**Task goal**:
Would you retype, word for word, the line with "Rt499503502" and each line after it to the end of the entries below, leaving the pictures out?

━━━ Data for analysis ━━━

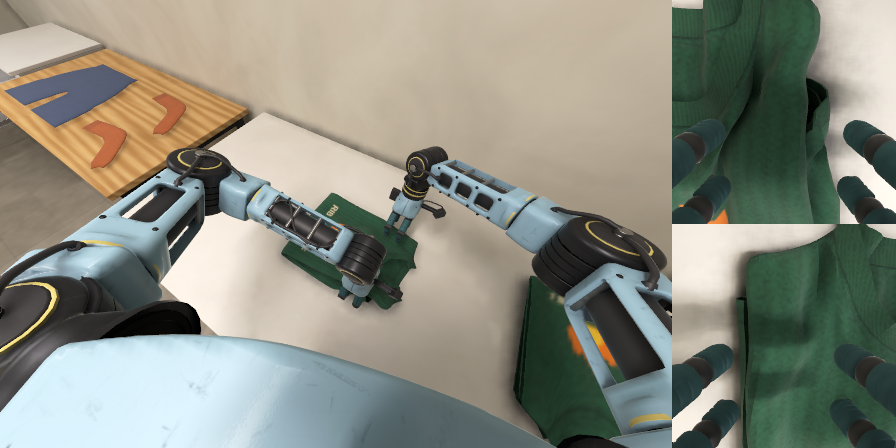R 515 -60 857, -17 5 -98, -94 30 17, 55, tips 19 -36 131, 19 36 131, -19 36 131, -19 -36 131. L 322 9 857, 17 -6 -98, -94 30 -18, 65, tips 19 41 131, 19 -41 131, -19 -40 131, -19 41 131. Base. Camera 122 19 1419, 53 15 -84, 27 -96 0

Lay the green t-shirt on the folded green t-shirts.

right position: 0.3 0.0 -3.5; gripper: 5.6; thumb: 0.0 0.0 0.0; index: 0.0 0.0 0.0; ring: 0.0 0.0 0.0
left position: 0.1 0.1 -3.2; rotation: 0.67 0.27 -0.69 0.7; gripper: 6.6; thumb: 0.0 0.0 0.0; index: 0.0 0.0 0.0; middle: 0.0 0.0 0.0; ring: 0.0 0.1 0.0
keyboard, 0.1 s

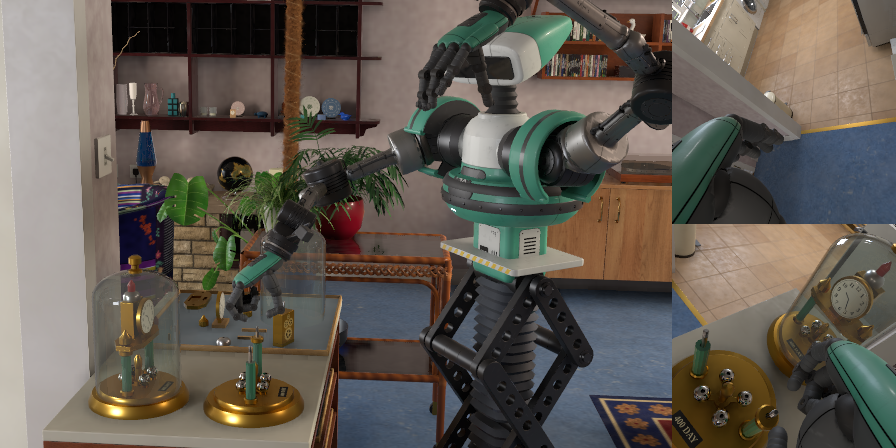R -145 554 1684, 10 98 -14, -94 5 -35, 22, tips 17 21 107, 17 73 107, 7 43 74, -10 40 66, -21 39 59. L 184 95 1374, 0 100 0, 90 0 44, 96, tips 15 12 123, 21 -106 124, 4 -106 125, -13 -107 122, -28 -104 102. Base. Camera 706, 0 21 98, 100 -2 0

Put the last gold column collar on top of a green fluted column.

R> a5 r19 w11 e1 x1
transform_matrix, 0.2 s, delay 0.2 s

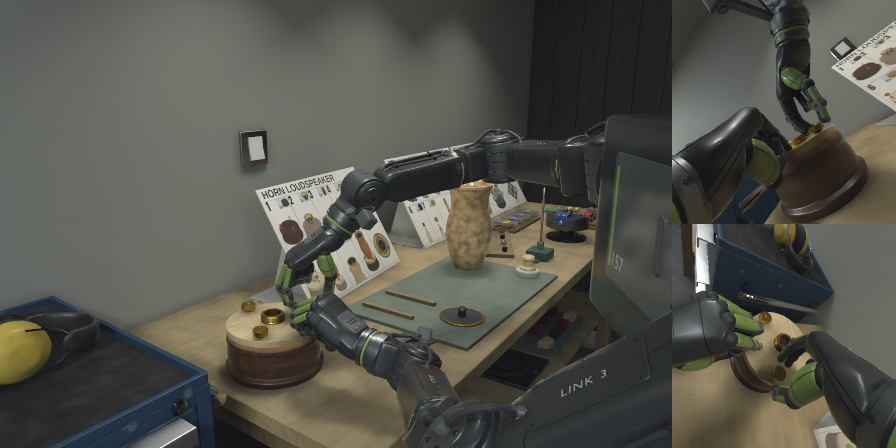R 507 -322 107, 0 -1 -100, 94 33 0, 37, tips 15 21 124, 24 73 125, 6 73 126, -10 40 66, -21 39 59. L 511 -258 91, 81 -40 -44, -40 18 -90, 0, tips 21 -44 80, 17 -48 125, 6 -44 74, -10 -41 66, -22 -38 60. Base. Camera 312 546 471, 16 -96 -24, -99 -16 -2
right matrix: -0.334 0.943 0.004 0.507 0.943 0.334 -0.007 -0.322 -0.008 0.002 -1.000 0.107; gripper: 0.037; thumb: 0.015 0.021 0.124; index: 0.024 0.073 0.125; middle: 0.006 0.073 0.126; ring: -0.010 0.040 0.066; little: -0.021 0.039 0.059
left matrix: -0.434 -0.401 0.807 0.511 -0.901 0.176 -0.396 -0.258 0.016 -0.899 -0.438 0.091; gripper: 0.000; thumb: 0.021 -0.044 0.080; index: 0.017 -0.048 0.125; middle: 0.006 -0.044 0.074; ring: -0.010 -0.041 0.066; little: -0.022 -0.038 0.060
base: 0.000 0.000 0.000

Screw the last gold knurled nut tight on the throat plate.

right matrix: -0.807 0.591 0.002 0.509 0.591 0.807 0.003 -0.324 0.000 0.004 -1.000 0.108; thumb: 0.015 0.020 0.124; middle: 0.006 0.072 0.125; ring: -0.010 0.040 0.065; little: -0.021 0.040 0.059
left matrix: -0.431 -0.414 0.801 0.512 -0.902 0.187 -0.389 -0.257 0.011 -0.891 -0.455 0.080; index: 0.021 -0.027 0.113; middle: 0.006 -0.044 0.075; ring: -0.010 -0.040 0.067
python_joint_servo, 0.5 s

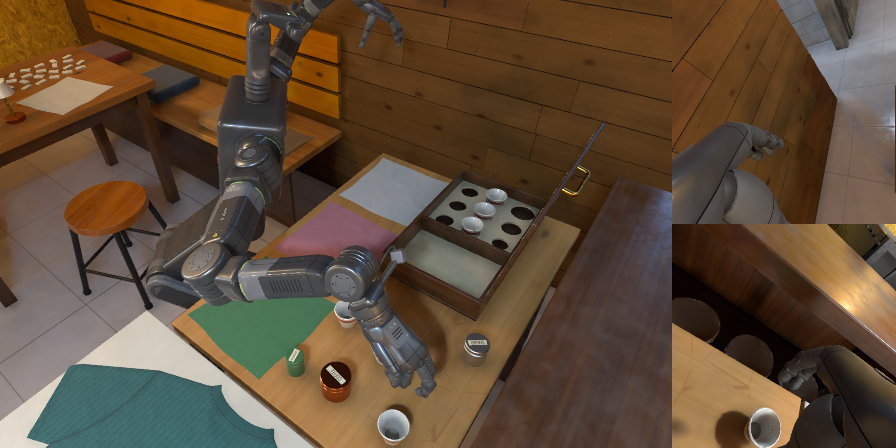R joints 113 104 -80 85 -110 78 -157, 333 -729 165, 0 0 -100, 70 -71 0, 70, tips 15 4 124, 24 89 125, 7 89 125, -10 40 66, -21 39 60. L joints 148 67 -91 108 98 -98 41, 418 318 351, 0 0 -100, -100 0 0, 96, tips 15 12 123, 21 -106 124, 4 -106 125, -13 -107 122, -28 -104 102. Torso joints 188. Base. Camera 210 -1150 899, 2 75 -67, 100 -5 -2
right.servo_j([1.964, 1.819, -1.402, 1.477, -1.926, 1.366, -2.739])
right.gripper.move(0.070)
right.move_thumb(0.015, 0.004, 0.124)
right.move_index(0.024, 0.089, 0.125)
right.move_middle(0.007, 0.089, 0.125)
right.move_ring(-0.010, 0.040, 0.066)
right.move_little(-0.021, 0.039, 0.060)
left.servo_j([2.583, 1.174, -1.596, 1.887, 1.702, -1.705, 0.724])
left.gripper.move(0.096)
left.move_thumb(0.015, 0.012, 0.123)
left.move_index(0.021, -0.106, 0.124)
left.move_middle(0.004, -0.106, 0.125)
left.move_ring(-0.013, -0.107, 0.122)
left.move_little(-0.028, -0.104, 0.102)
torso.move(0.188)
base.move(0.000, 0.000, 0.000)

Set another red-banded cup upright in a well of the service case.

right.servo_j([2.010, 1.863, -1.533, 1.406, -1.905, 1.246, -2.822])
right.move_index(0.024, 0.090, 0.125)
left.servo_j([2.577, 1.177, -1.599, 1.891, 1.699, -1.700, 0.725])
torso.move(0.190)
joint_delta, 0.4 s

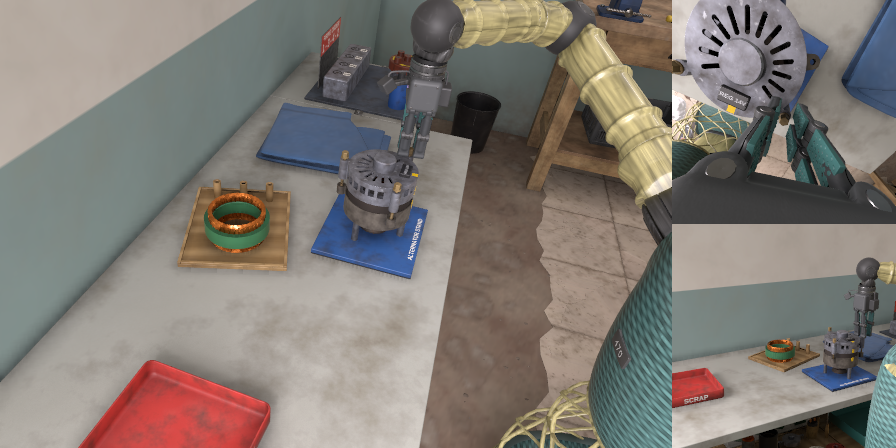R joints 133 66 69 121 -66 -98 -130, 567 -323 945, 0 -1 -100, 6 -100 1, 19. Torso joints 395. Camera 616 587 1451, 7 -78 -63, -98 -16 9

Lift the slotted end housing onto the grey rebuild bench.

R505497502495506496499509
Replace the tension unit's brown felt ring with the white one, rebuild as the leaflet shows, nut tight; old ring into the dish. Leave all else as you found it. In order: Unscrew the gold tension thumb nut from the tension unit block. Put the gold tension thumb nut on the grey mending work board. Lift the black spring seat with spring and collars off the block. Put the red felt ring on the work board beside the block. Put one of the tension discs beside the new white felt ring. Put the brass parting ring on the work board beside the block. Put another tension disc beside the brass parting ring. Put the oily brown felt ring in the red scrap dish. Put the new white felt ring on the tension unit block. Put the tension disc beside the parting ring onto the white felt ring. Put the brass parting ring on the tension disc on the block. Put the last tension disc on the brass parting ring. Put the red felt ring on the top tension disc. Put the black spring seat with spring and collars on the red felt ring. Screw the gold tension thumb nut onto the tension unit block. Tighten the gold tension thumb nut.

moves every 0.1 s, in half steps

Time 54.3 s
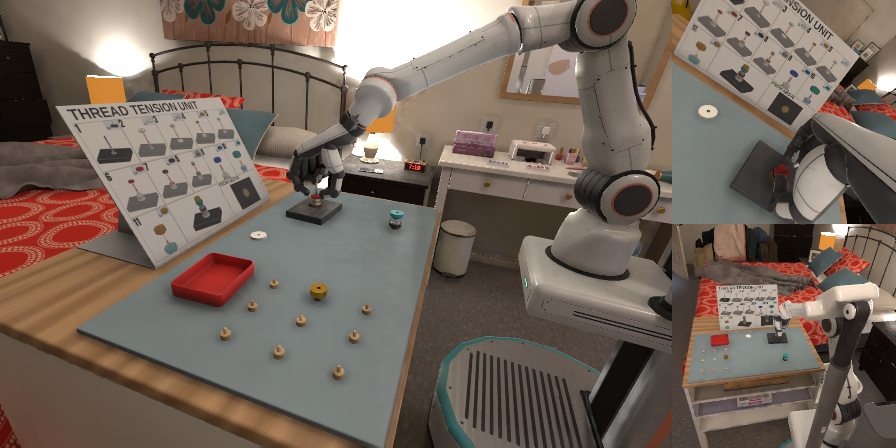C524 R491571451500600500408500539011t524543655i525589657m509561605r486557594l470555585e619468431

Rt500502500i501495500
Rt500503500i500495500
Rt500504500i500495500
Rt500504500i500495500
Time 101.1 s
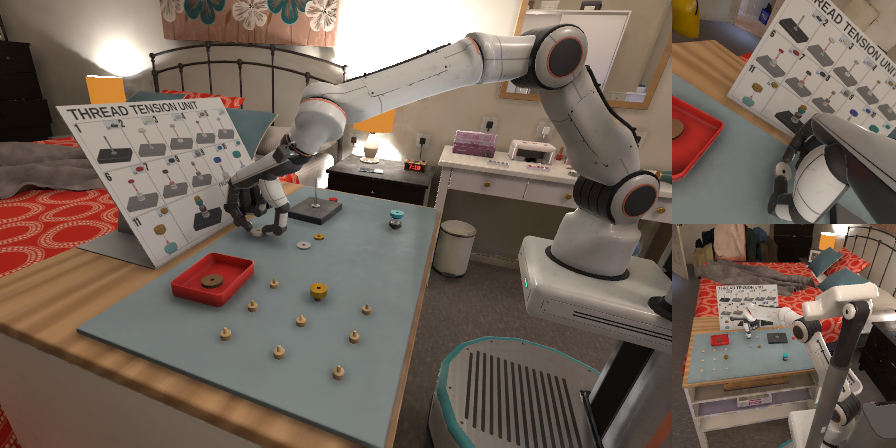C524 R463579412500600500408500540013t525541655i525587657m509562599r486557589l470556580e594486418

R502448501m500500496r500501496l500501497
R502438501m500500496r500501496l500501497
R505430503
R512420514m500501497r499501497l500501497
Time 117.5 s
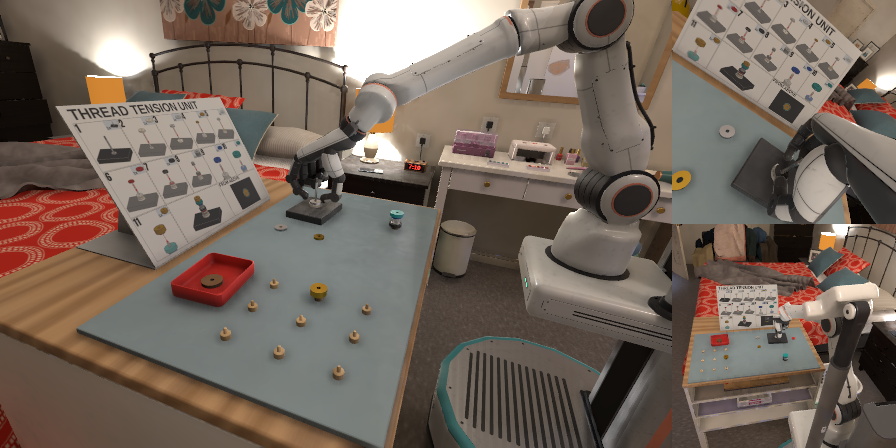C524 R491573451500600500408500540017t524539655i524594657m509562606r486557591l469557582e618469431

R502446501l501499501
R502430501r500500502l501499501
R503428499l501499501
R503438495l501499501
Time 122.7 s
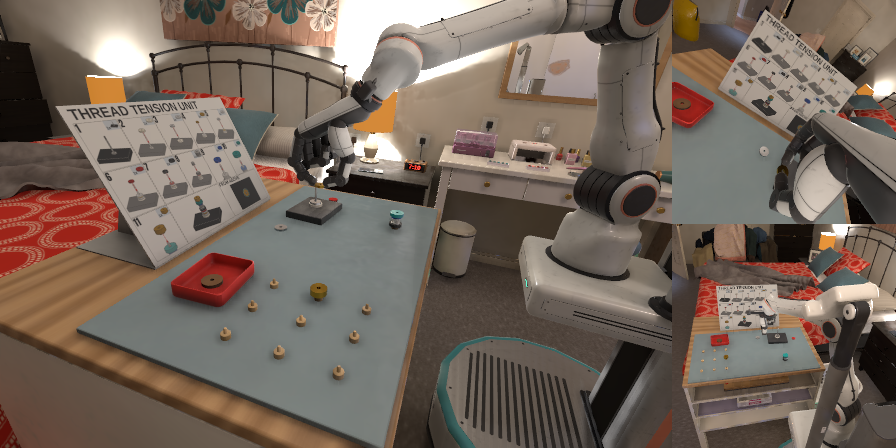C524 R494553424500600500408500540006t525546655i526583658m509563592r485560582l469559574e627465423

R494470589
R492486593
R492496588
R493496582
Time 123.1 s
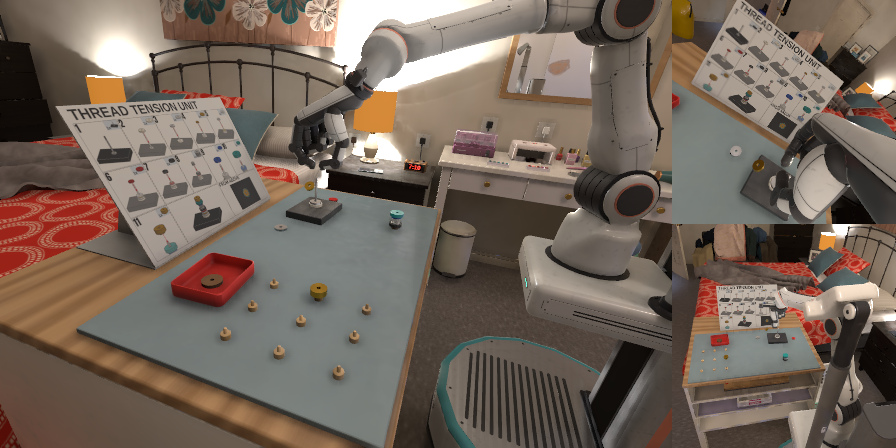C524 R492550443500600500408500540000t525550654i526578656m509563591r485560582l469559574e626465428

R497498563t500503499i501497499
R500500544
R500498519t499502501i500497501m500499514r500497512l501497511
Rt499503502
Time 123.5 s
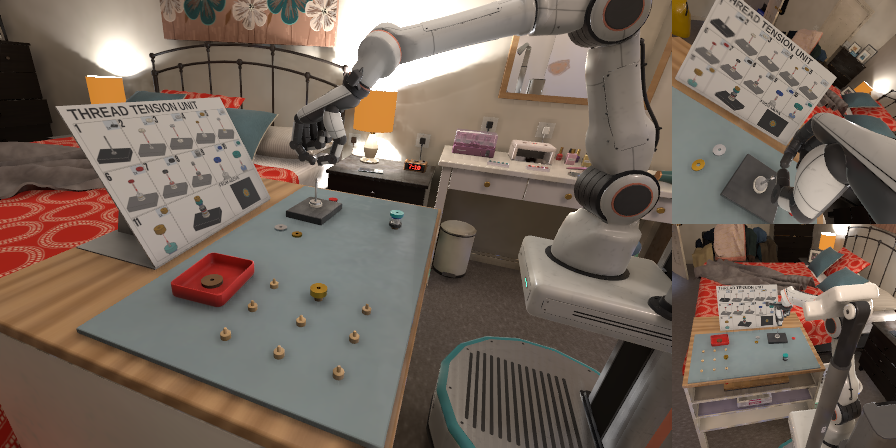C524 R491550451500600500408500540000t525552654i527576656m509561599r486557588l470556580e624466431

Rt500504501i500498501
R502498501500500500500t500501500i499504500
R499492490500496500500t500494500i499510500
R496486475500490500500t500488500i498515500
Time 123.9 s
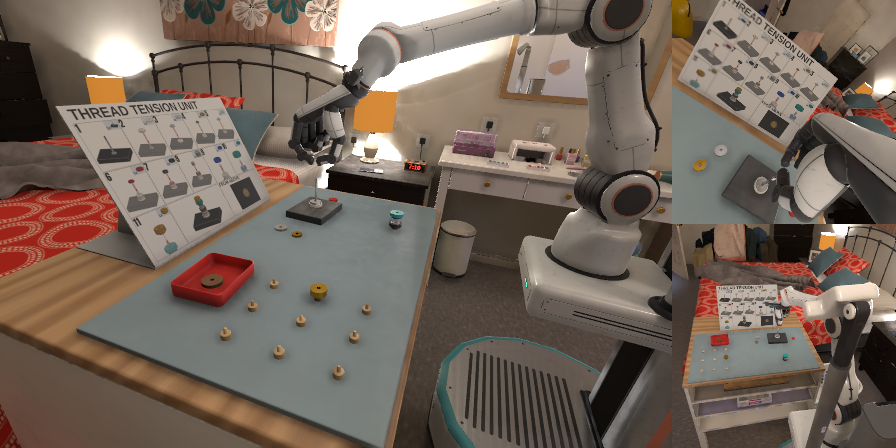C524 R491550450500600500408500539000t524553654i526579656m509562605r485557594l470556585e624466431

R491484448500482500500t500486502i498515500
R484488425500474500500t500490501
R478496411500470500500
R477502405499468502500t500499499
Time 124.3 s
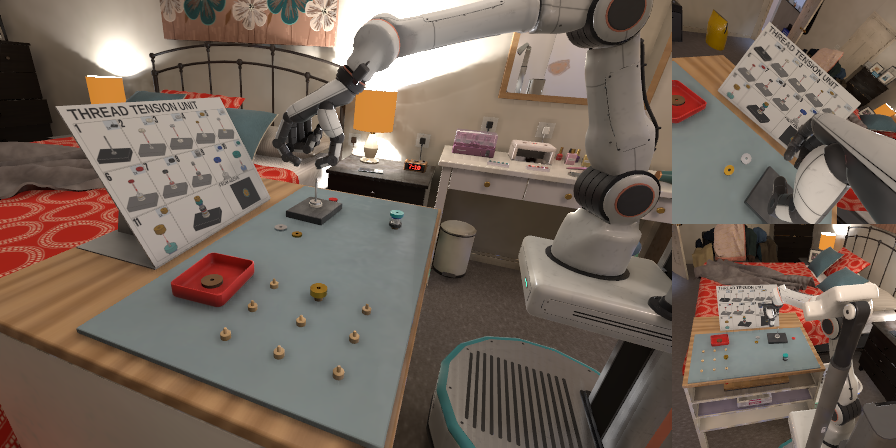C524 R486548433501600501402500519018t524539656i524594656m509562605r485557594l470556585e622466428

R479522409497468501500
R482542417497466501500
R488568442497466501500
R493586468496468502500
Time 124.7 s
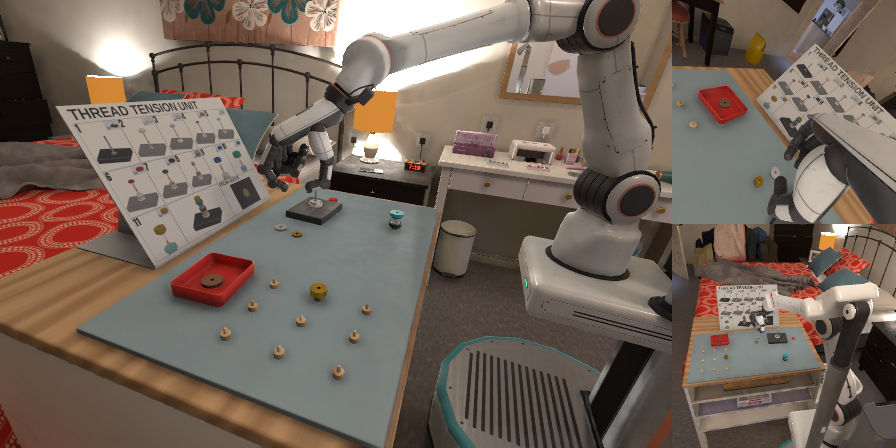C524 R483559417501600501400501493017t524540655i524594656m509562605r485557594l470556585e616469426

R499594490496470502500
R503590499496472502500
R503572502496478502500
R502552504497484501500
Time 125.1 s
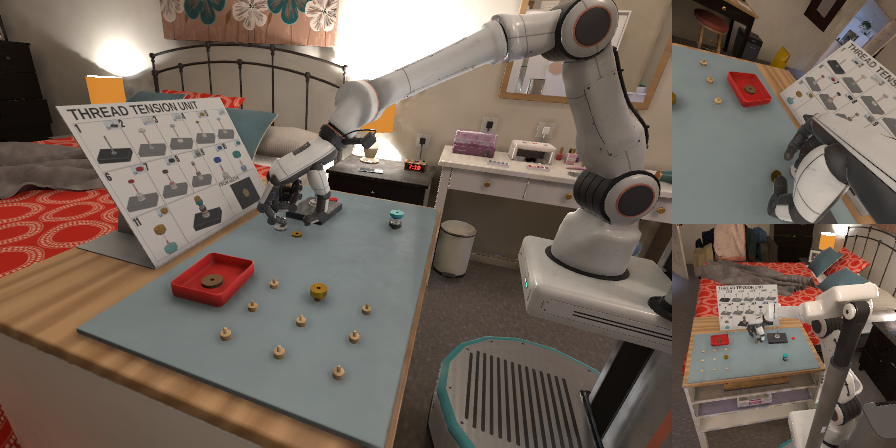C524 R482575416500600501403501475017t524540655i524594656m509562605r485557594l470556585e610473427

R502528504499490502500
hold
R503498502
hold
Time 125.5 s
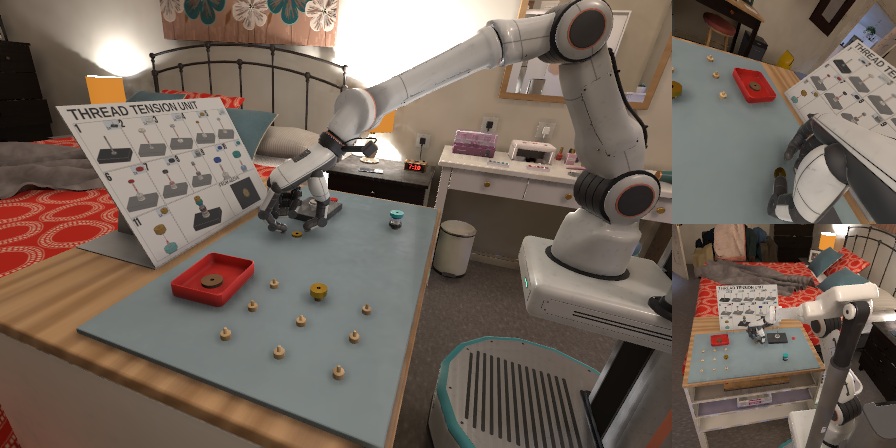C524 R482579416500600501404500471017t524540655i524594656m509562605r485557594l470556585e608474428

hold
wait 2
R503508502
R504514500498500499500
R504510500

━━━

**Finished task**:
Rt499503502
Time 123.5 s
C524 R491550451500600500408500540000t525552654i527576656m509561599r486557588l470556580e624466431

Rt500504501i500498501
R502498501500500500500t500501500i499504500
R499492490500496500500t500494500i499510500
R496486475500490500500t500488500i498515500
Time 123.9 s
C524 R491550450500600500408500539000t524553654i526579656m509562605r485557594l470556585e624466431

R491484448500482500500t500486502i498515500
R484488425500474500500t500490501
R478496411500470500500
R477502405499468502500t500499499
Time 124.3 s
C524 R486548433501600501402500519018t524539656i524594656m509562605r485557594l470556585e622466428

R479522409497468501500
R482542417497466501500
R488568442497466501500
R493586468496468502500
Time 124.7 s
C524 R483559417501600501400501493017t524540655i524594656m509562605r485557594l470556585e616469426

R499594490496470502500
R503590499496472502500
R503572502496478502500
R502552504497484501500
Time 125.1 s
C524 R482575416500600501403501475017t524540655i524594656m509562605r485557594l470556585e610473427

R502528504499490502500
hold
R503498502
hold
Time 125.5 s
C524 R482579416500600501404500471017t524540655i524594656m509562605r485557594l470556585e608474428

hold
wait 2
R503508502
R504514500498500499500
R504510500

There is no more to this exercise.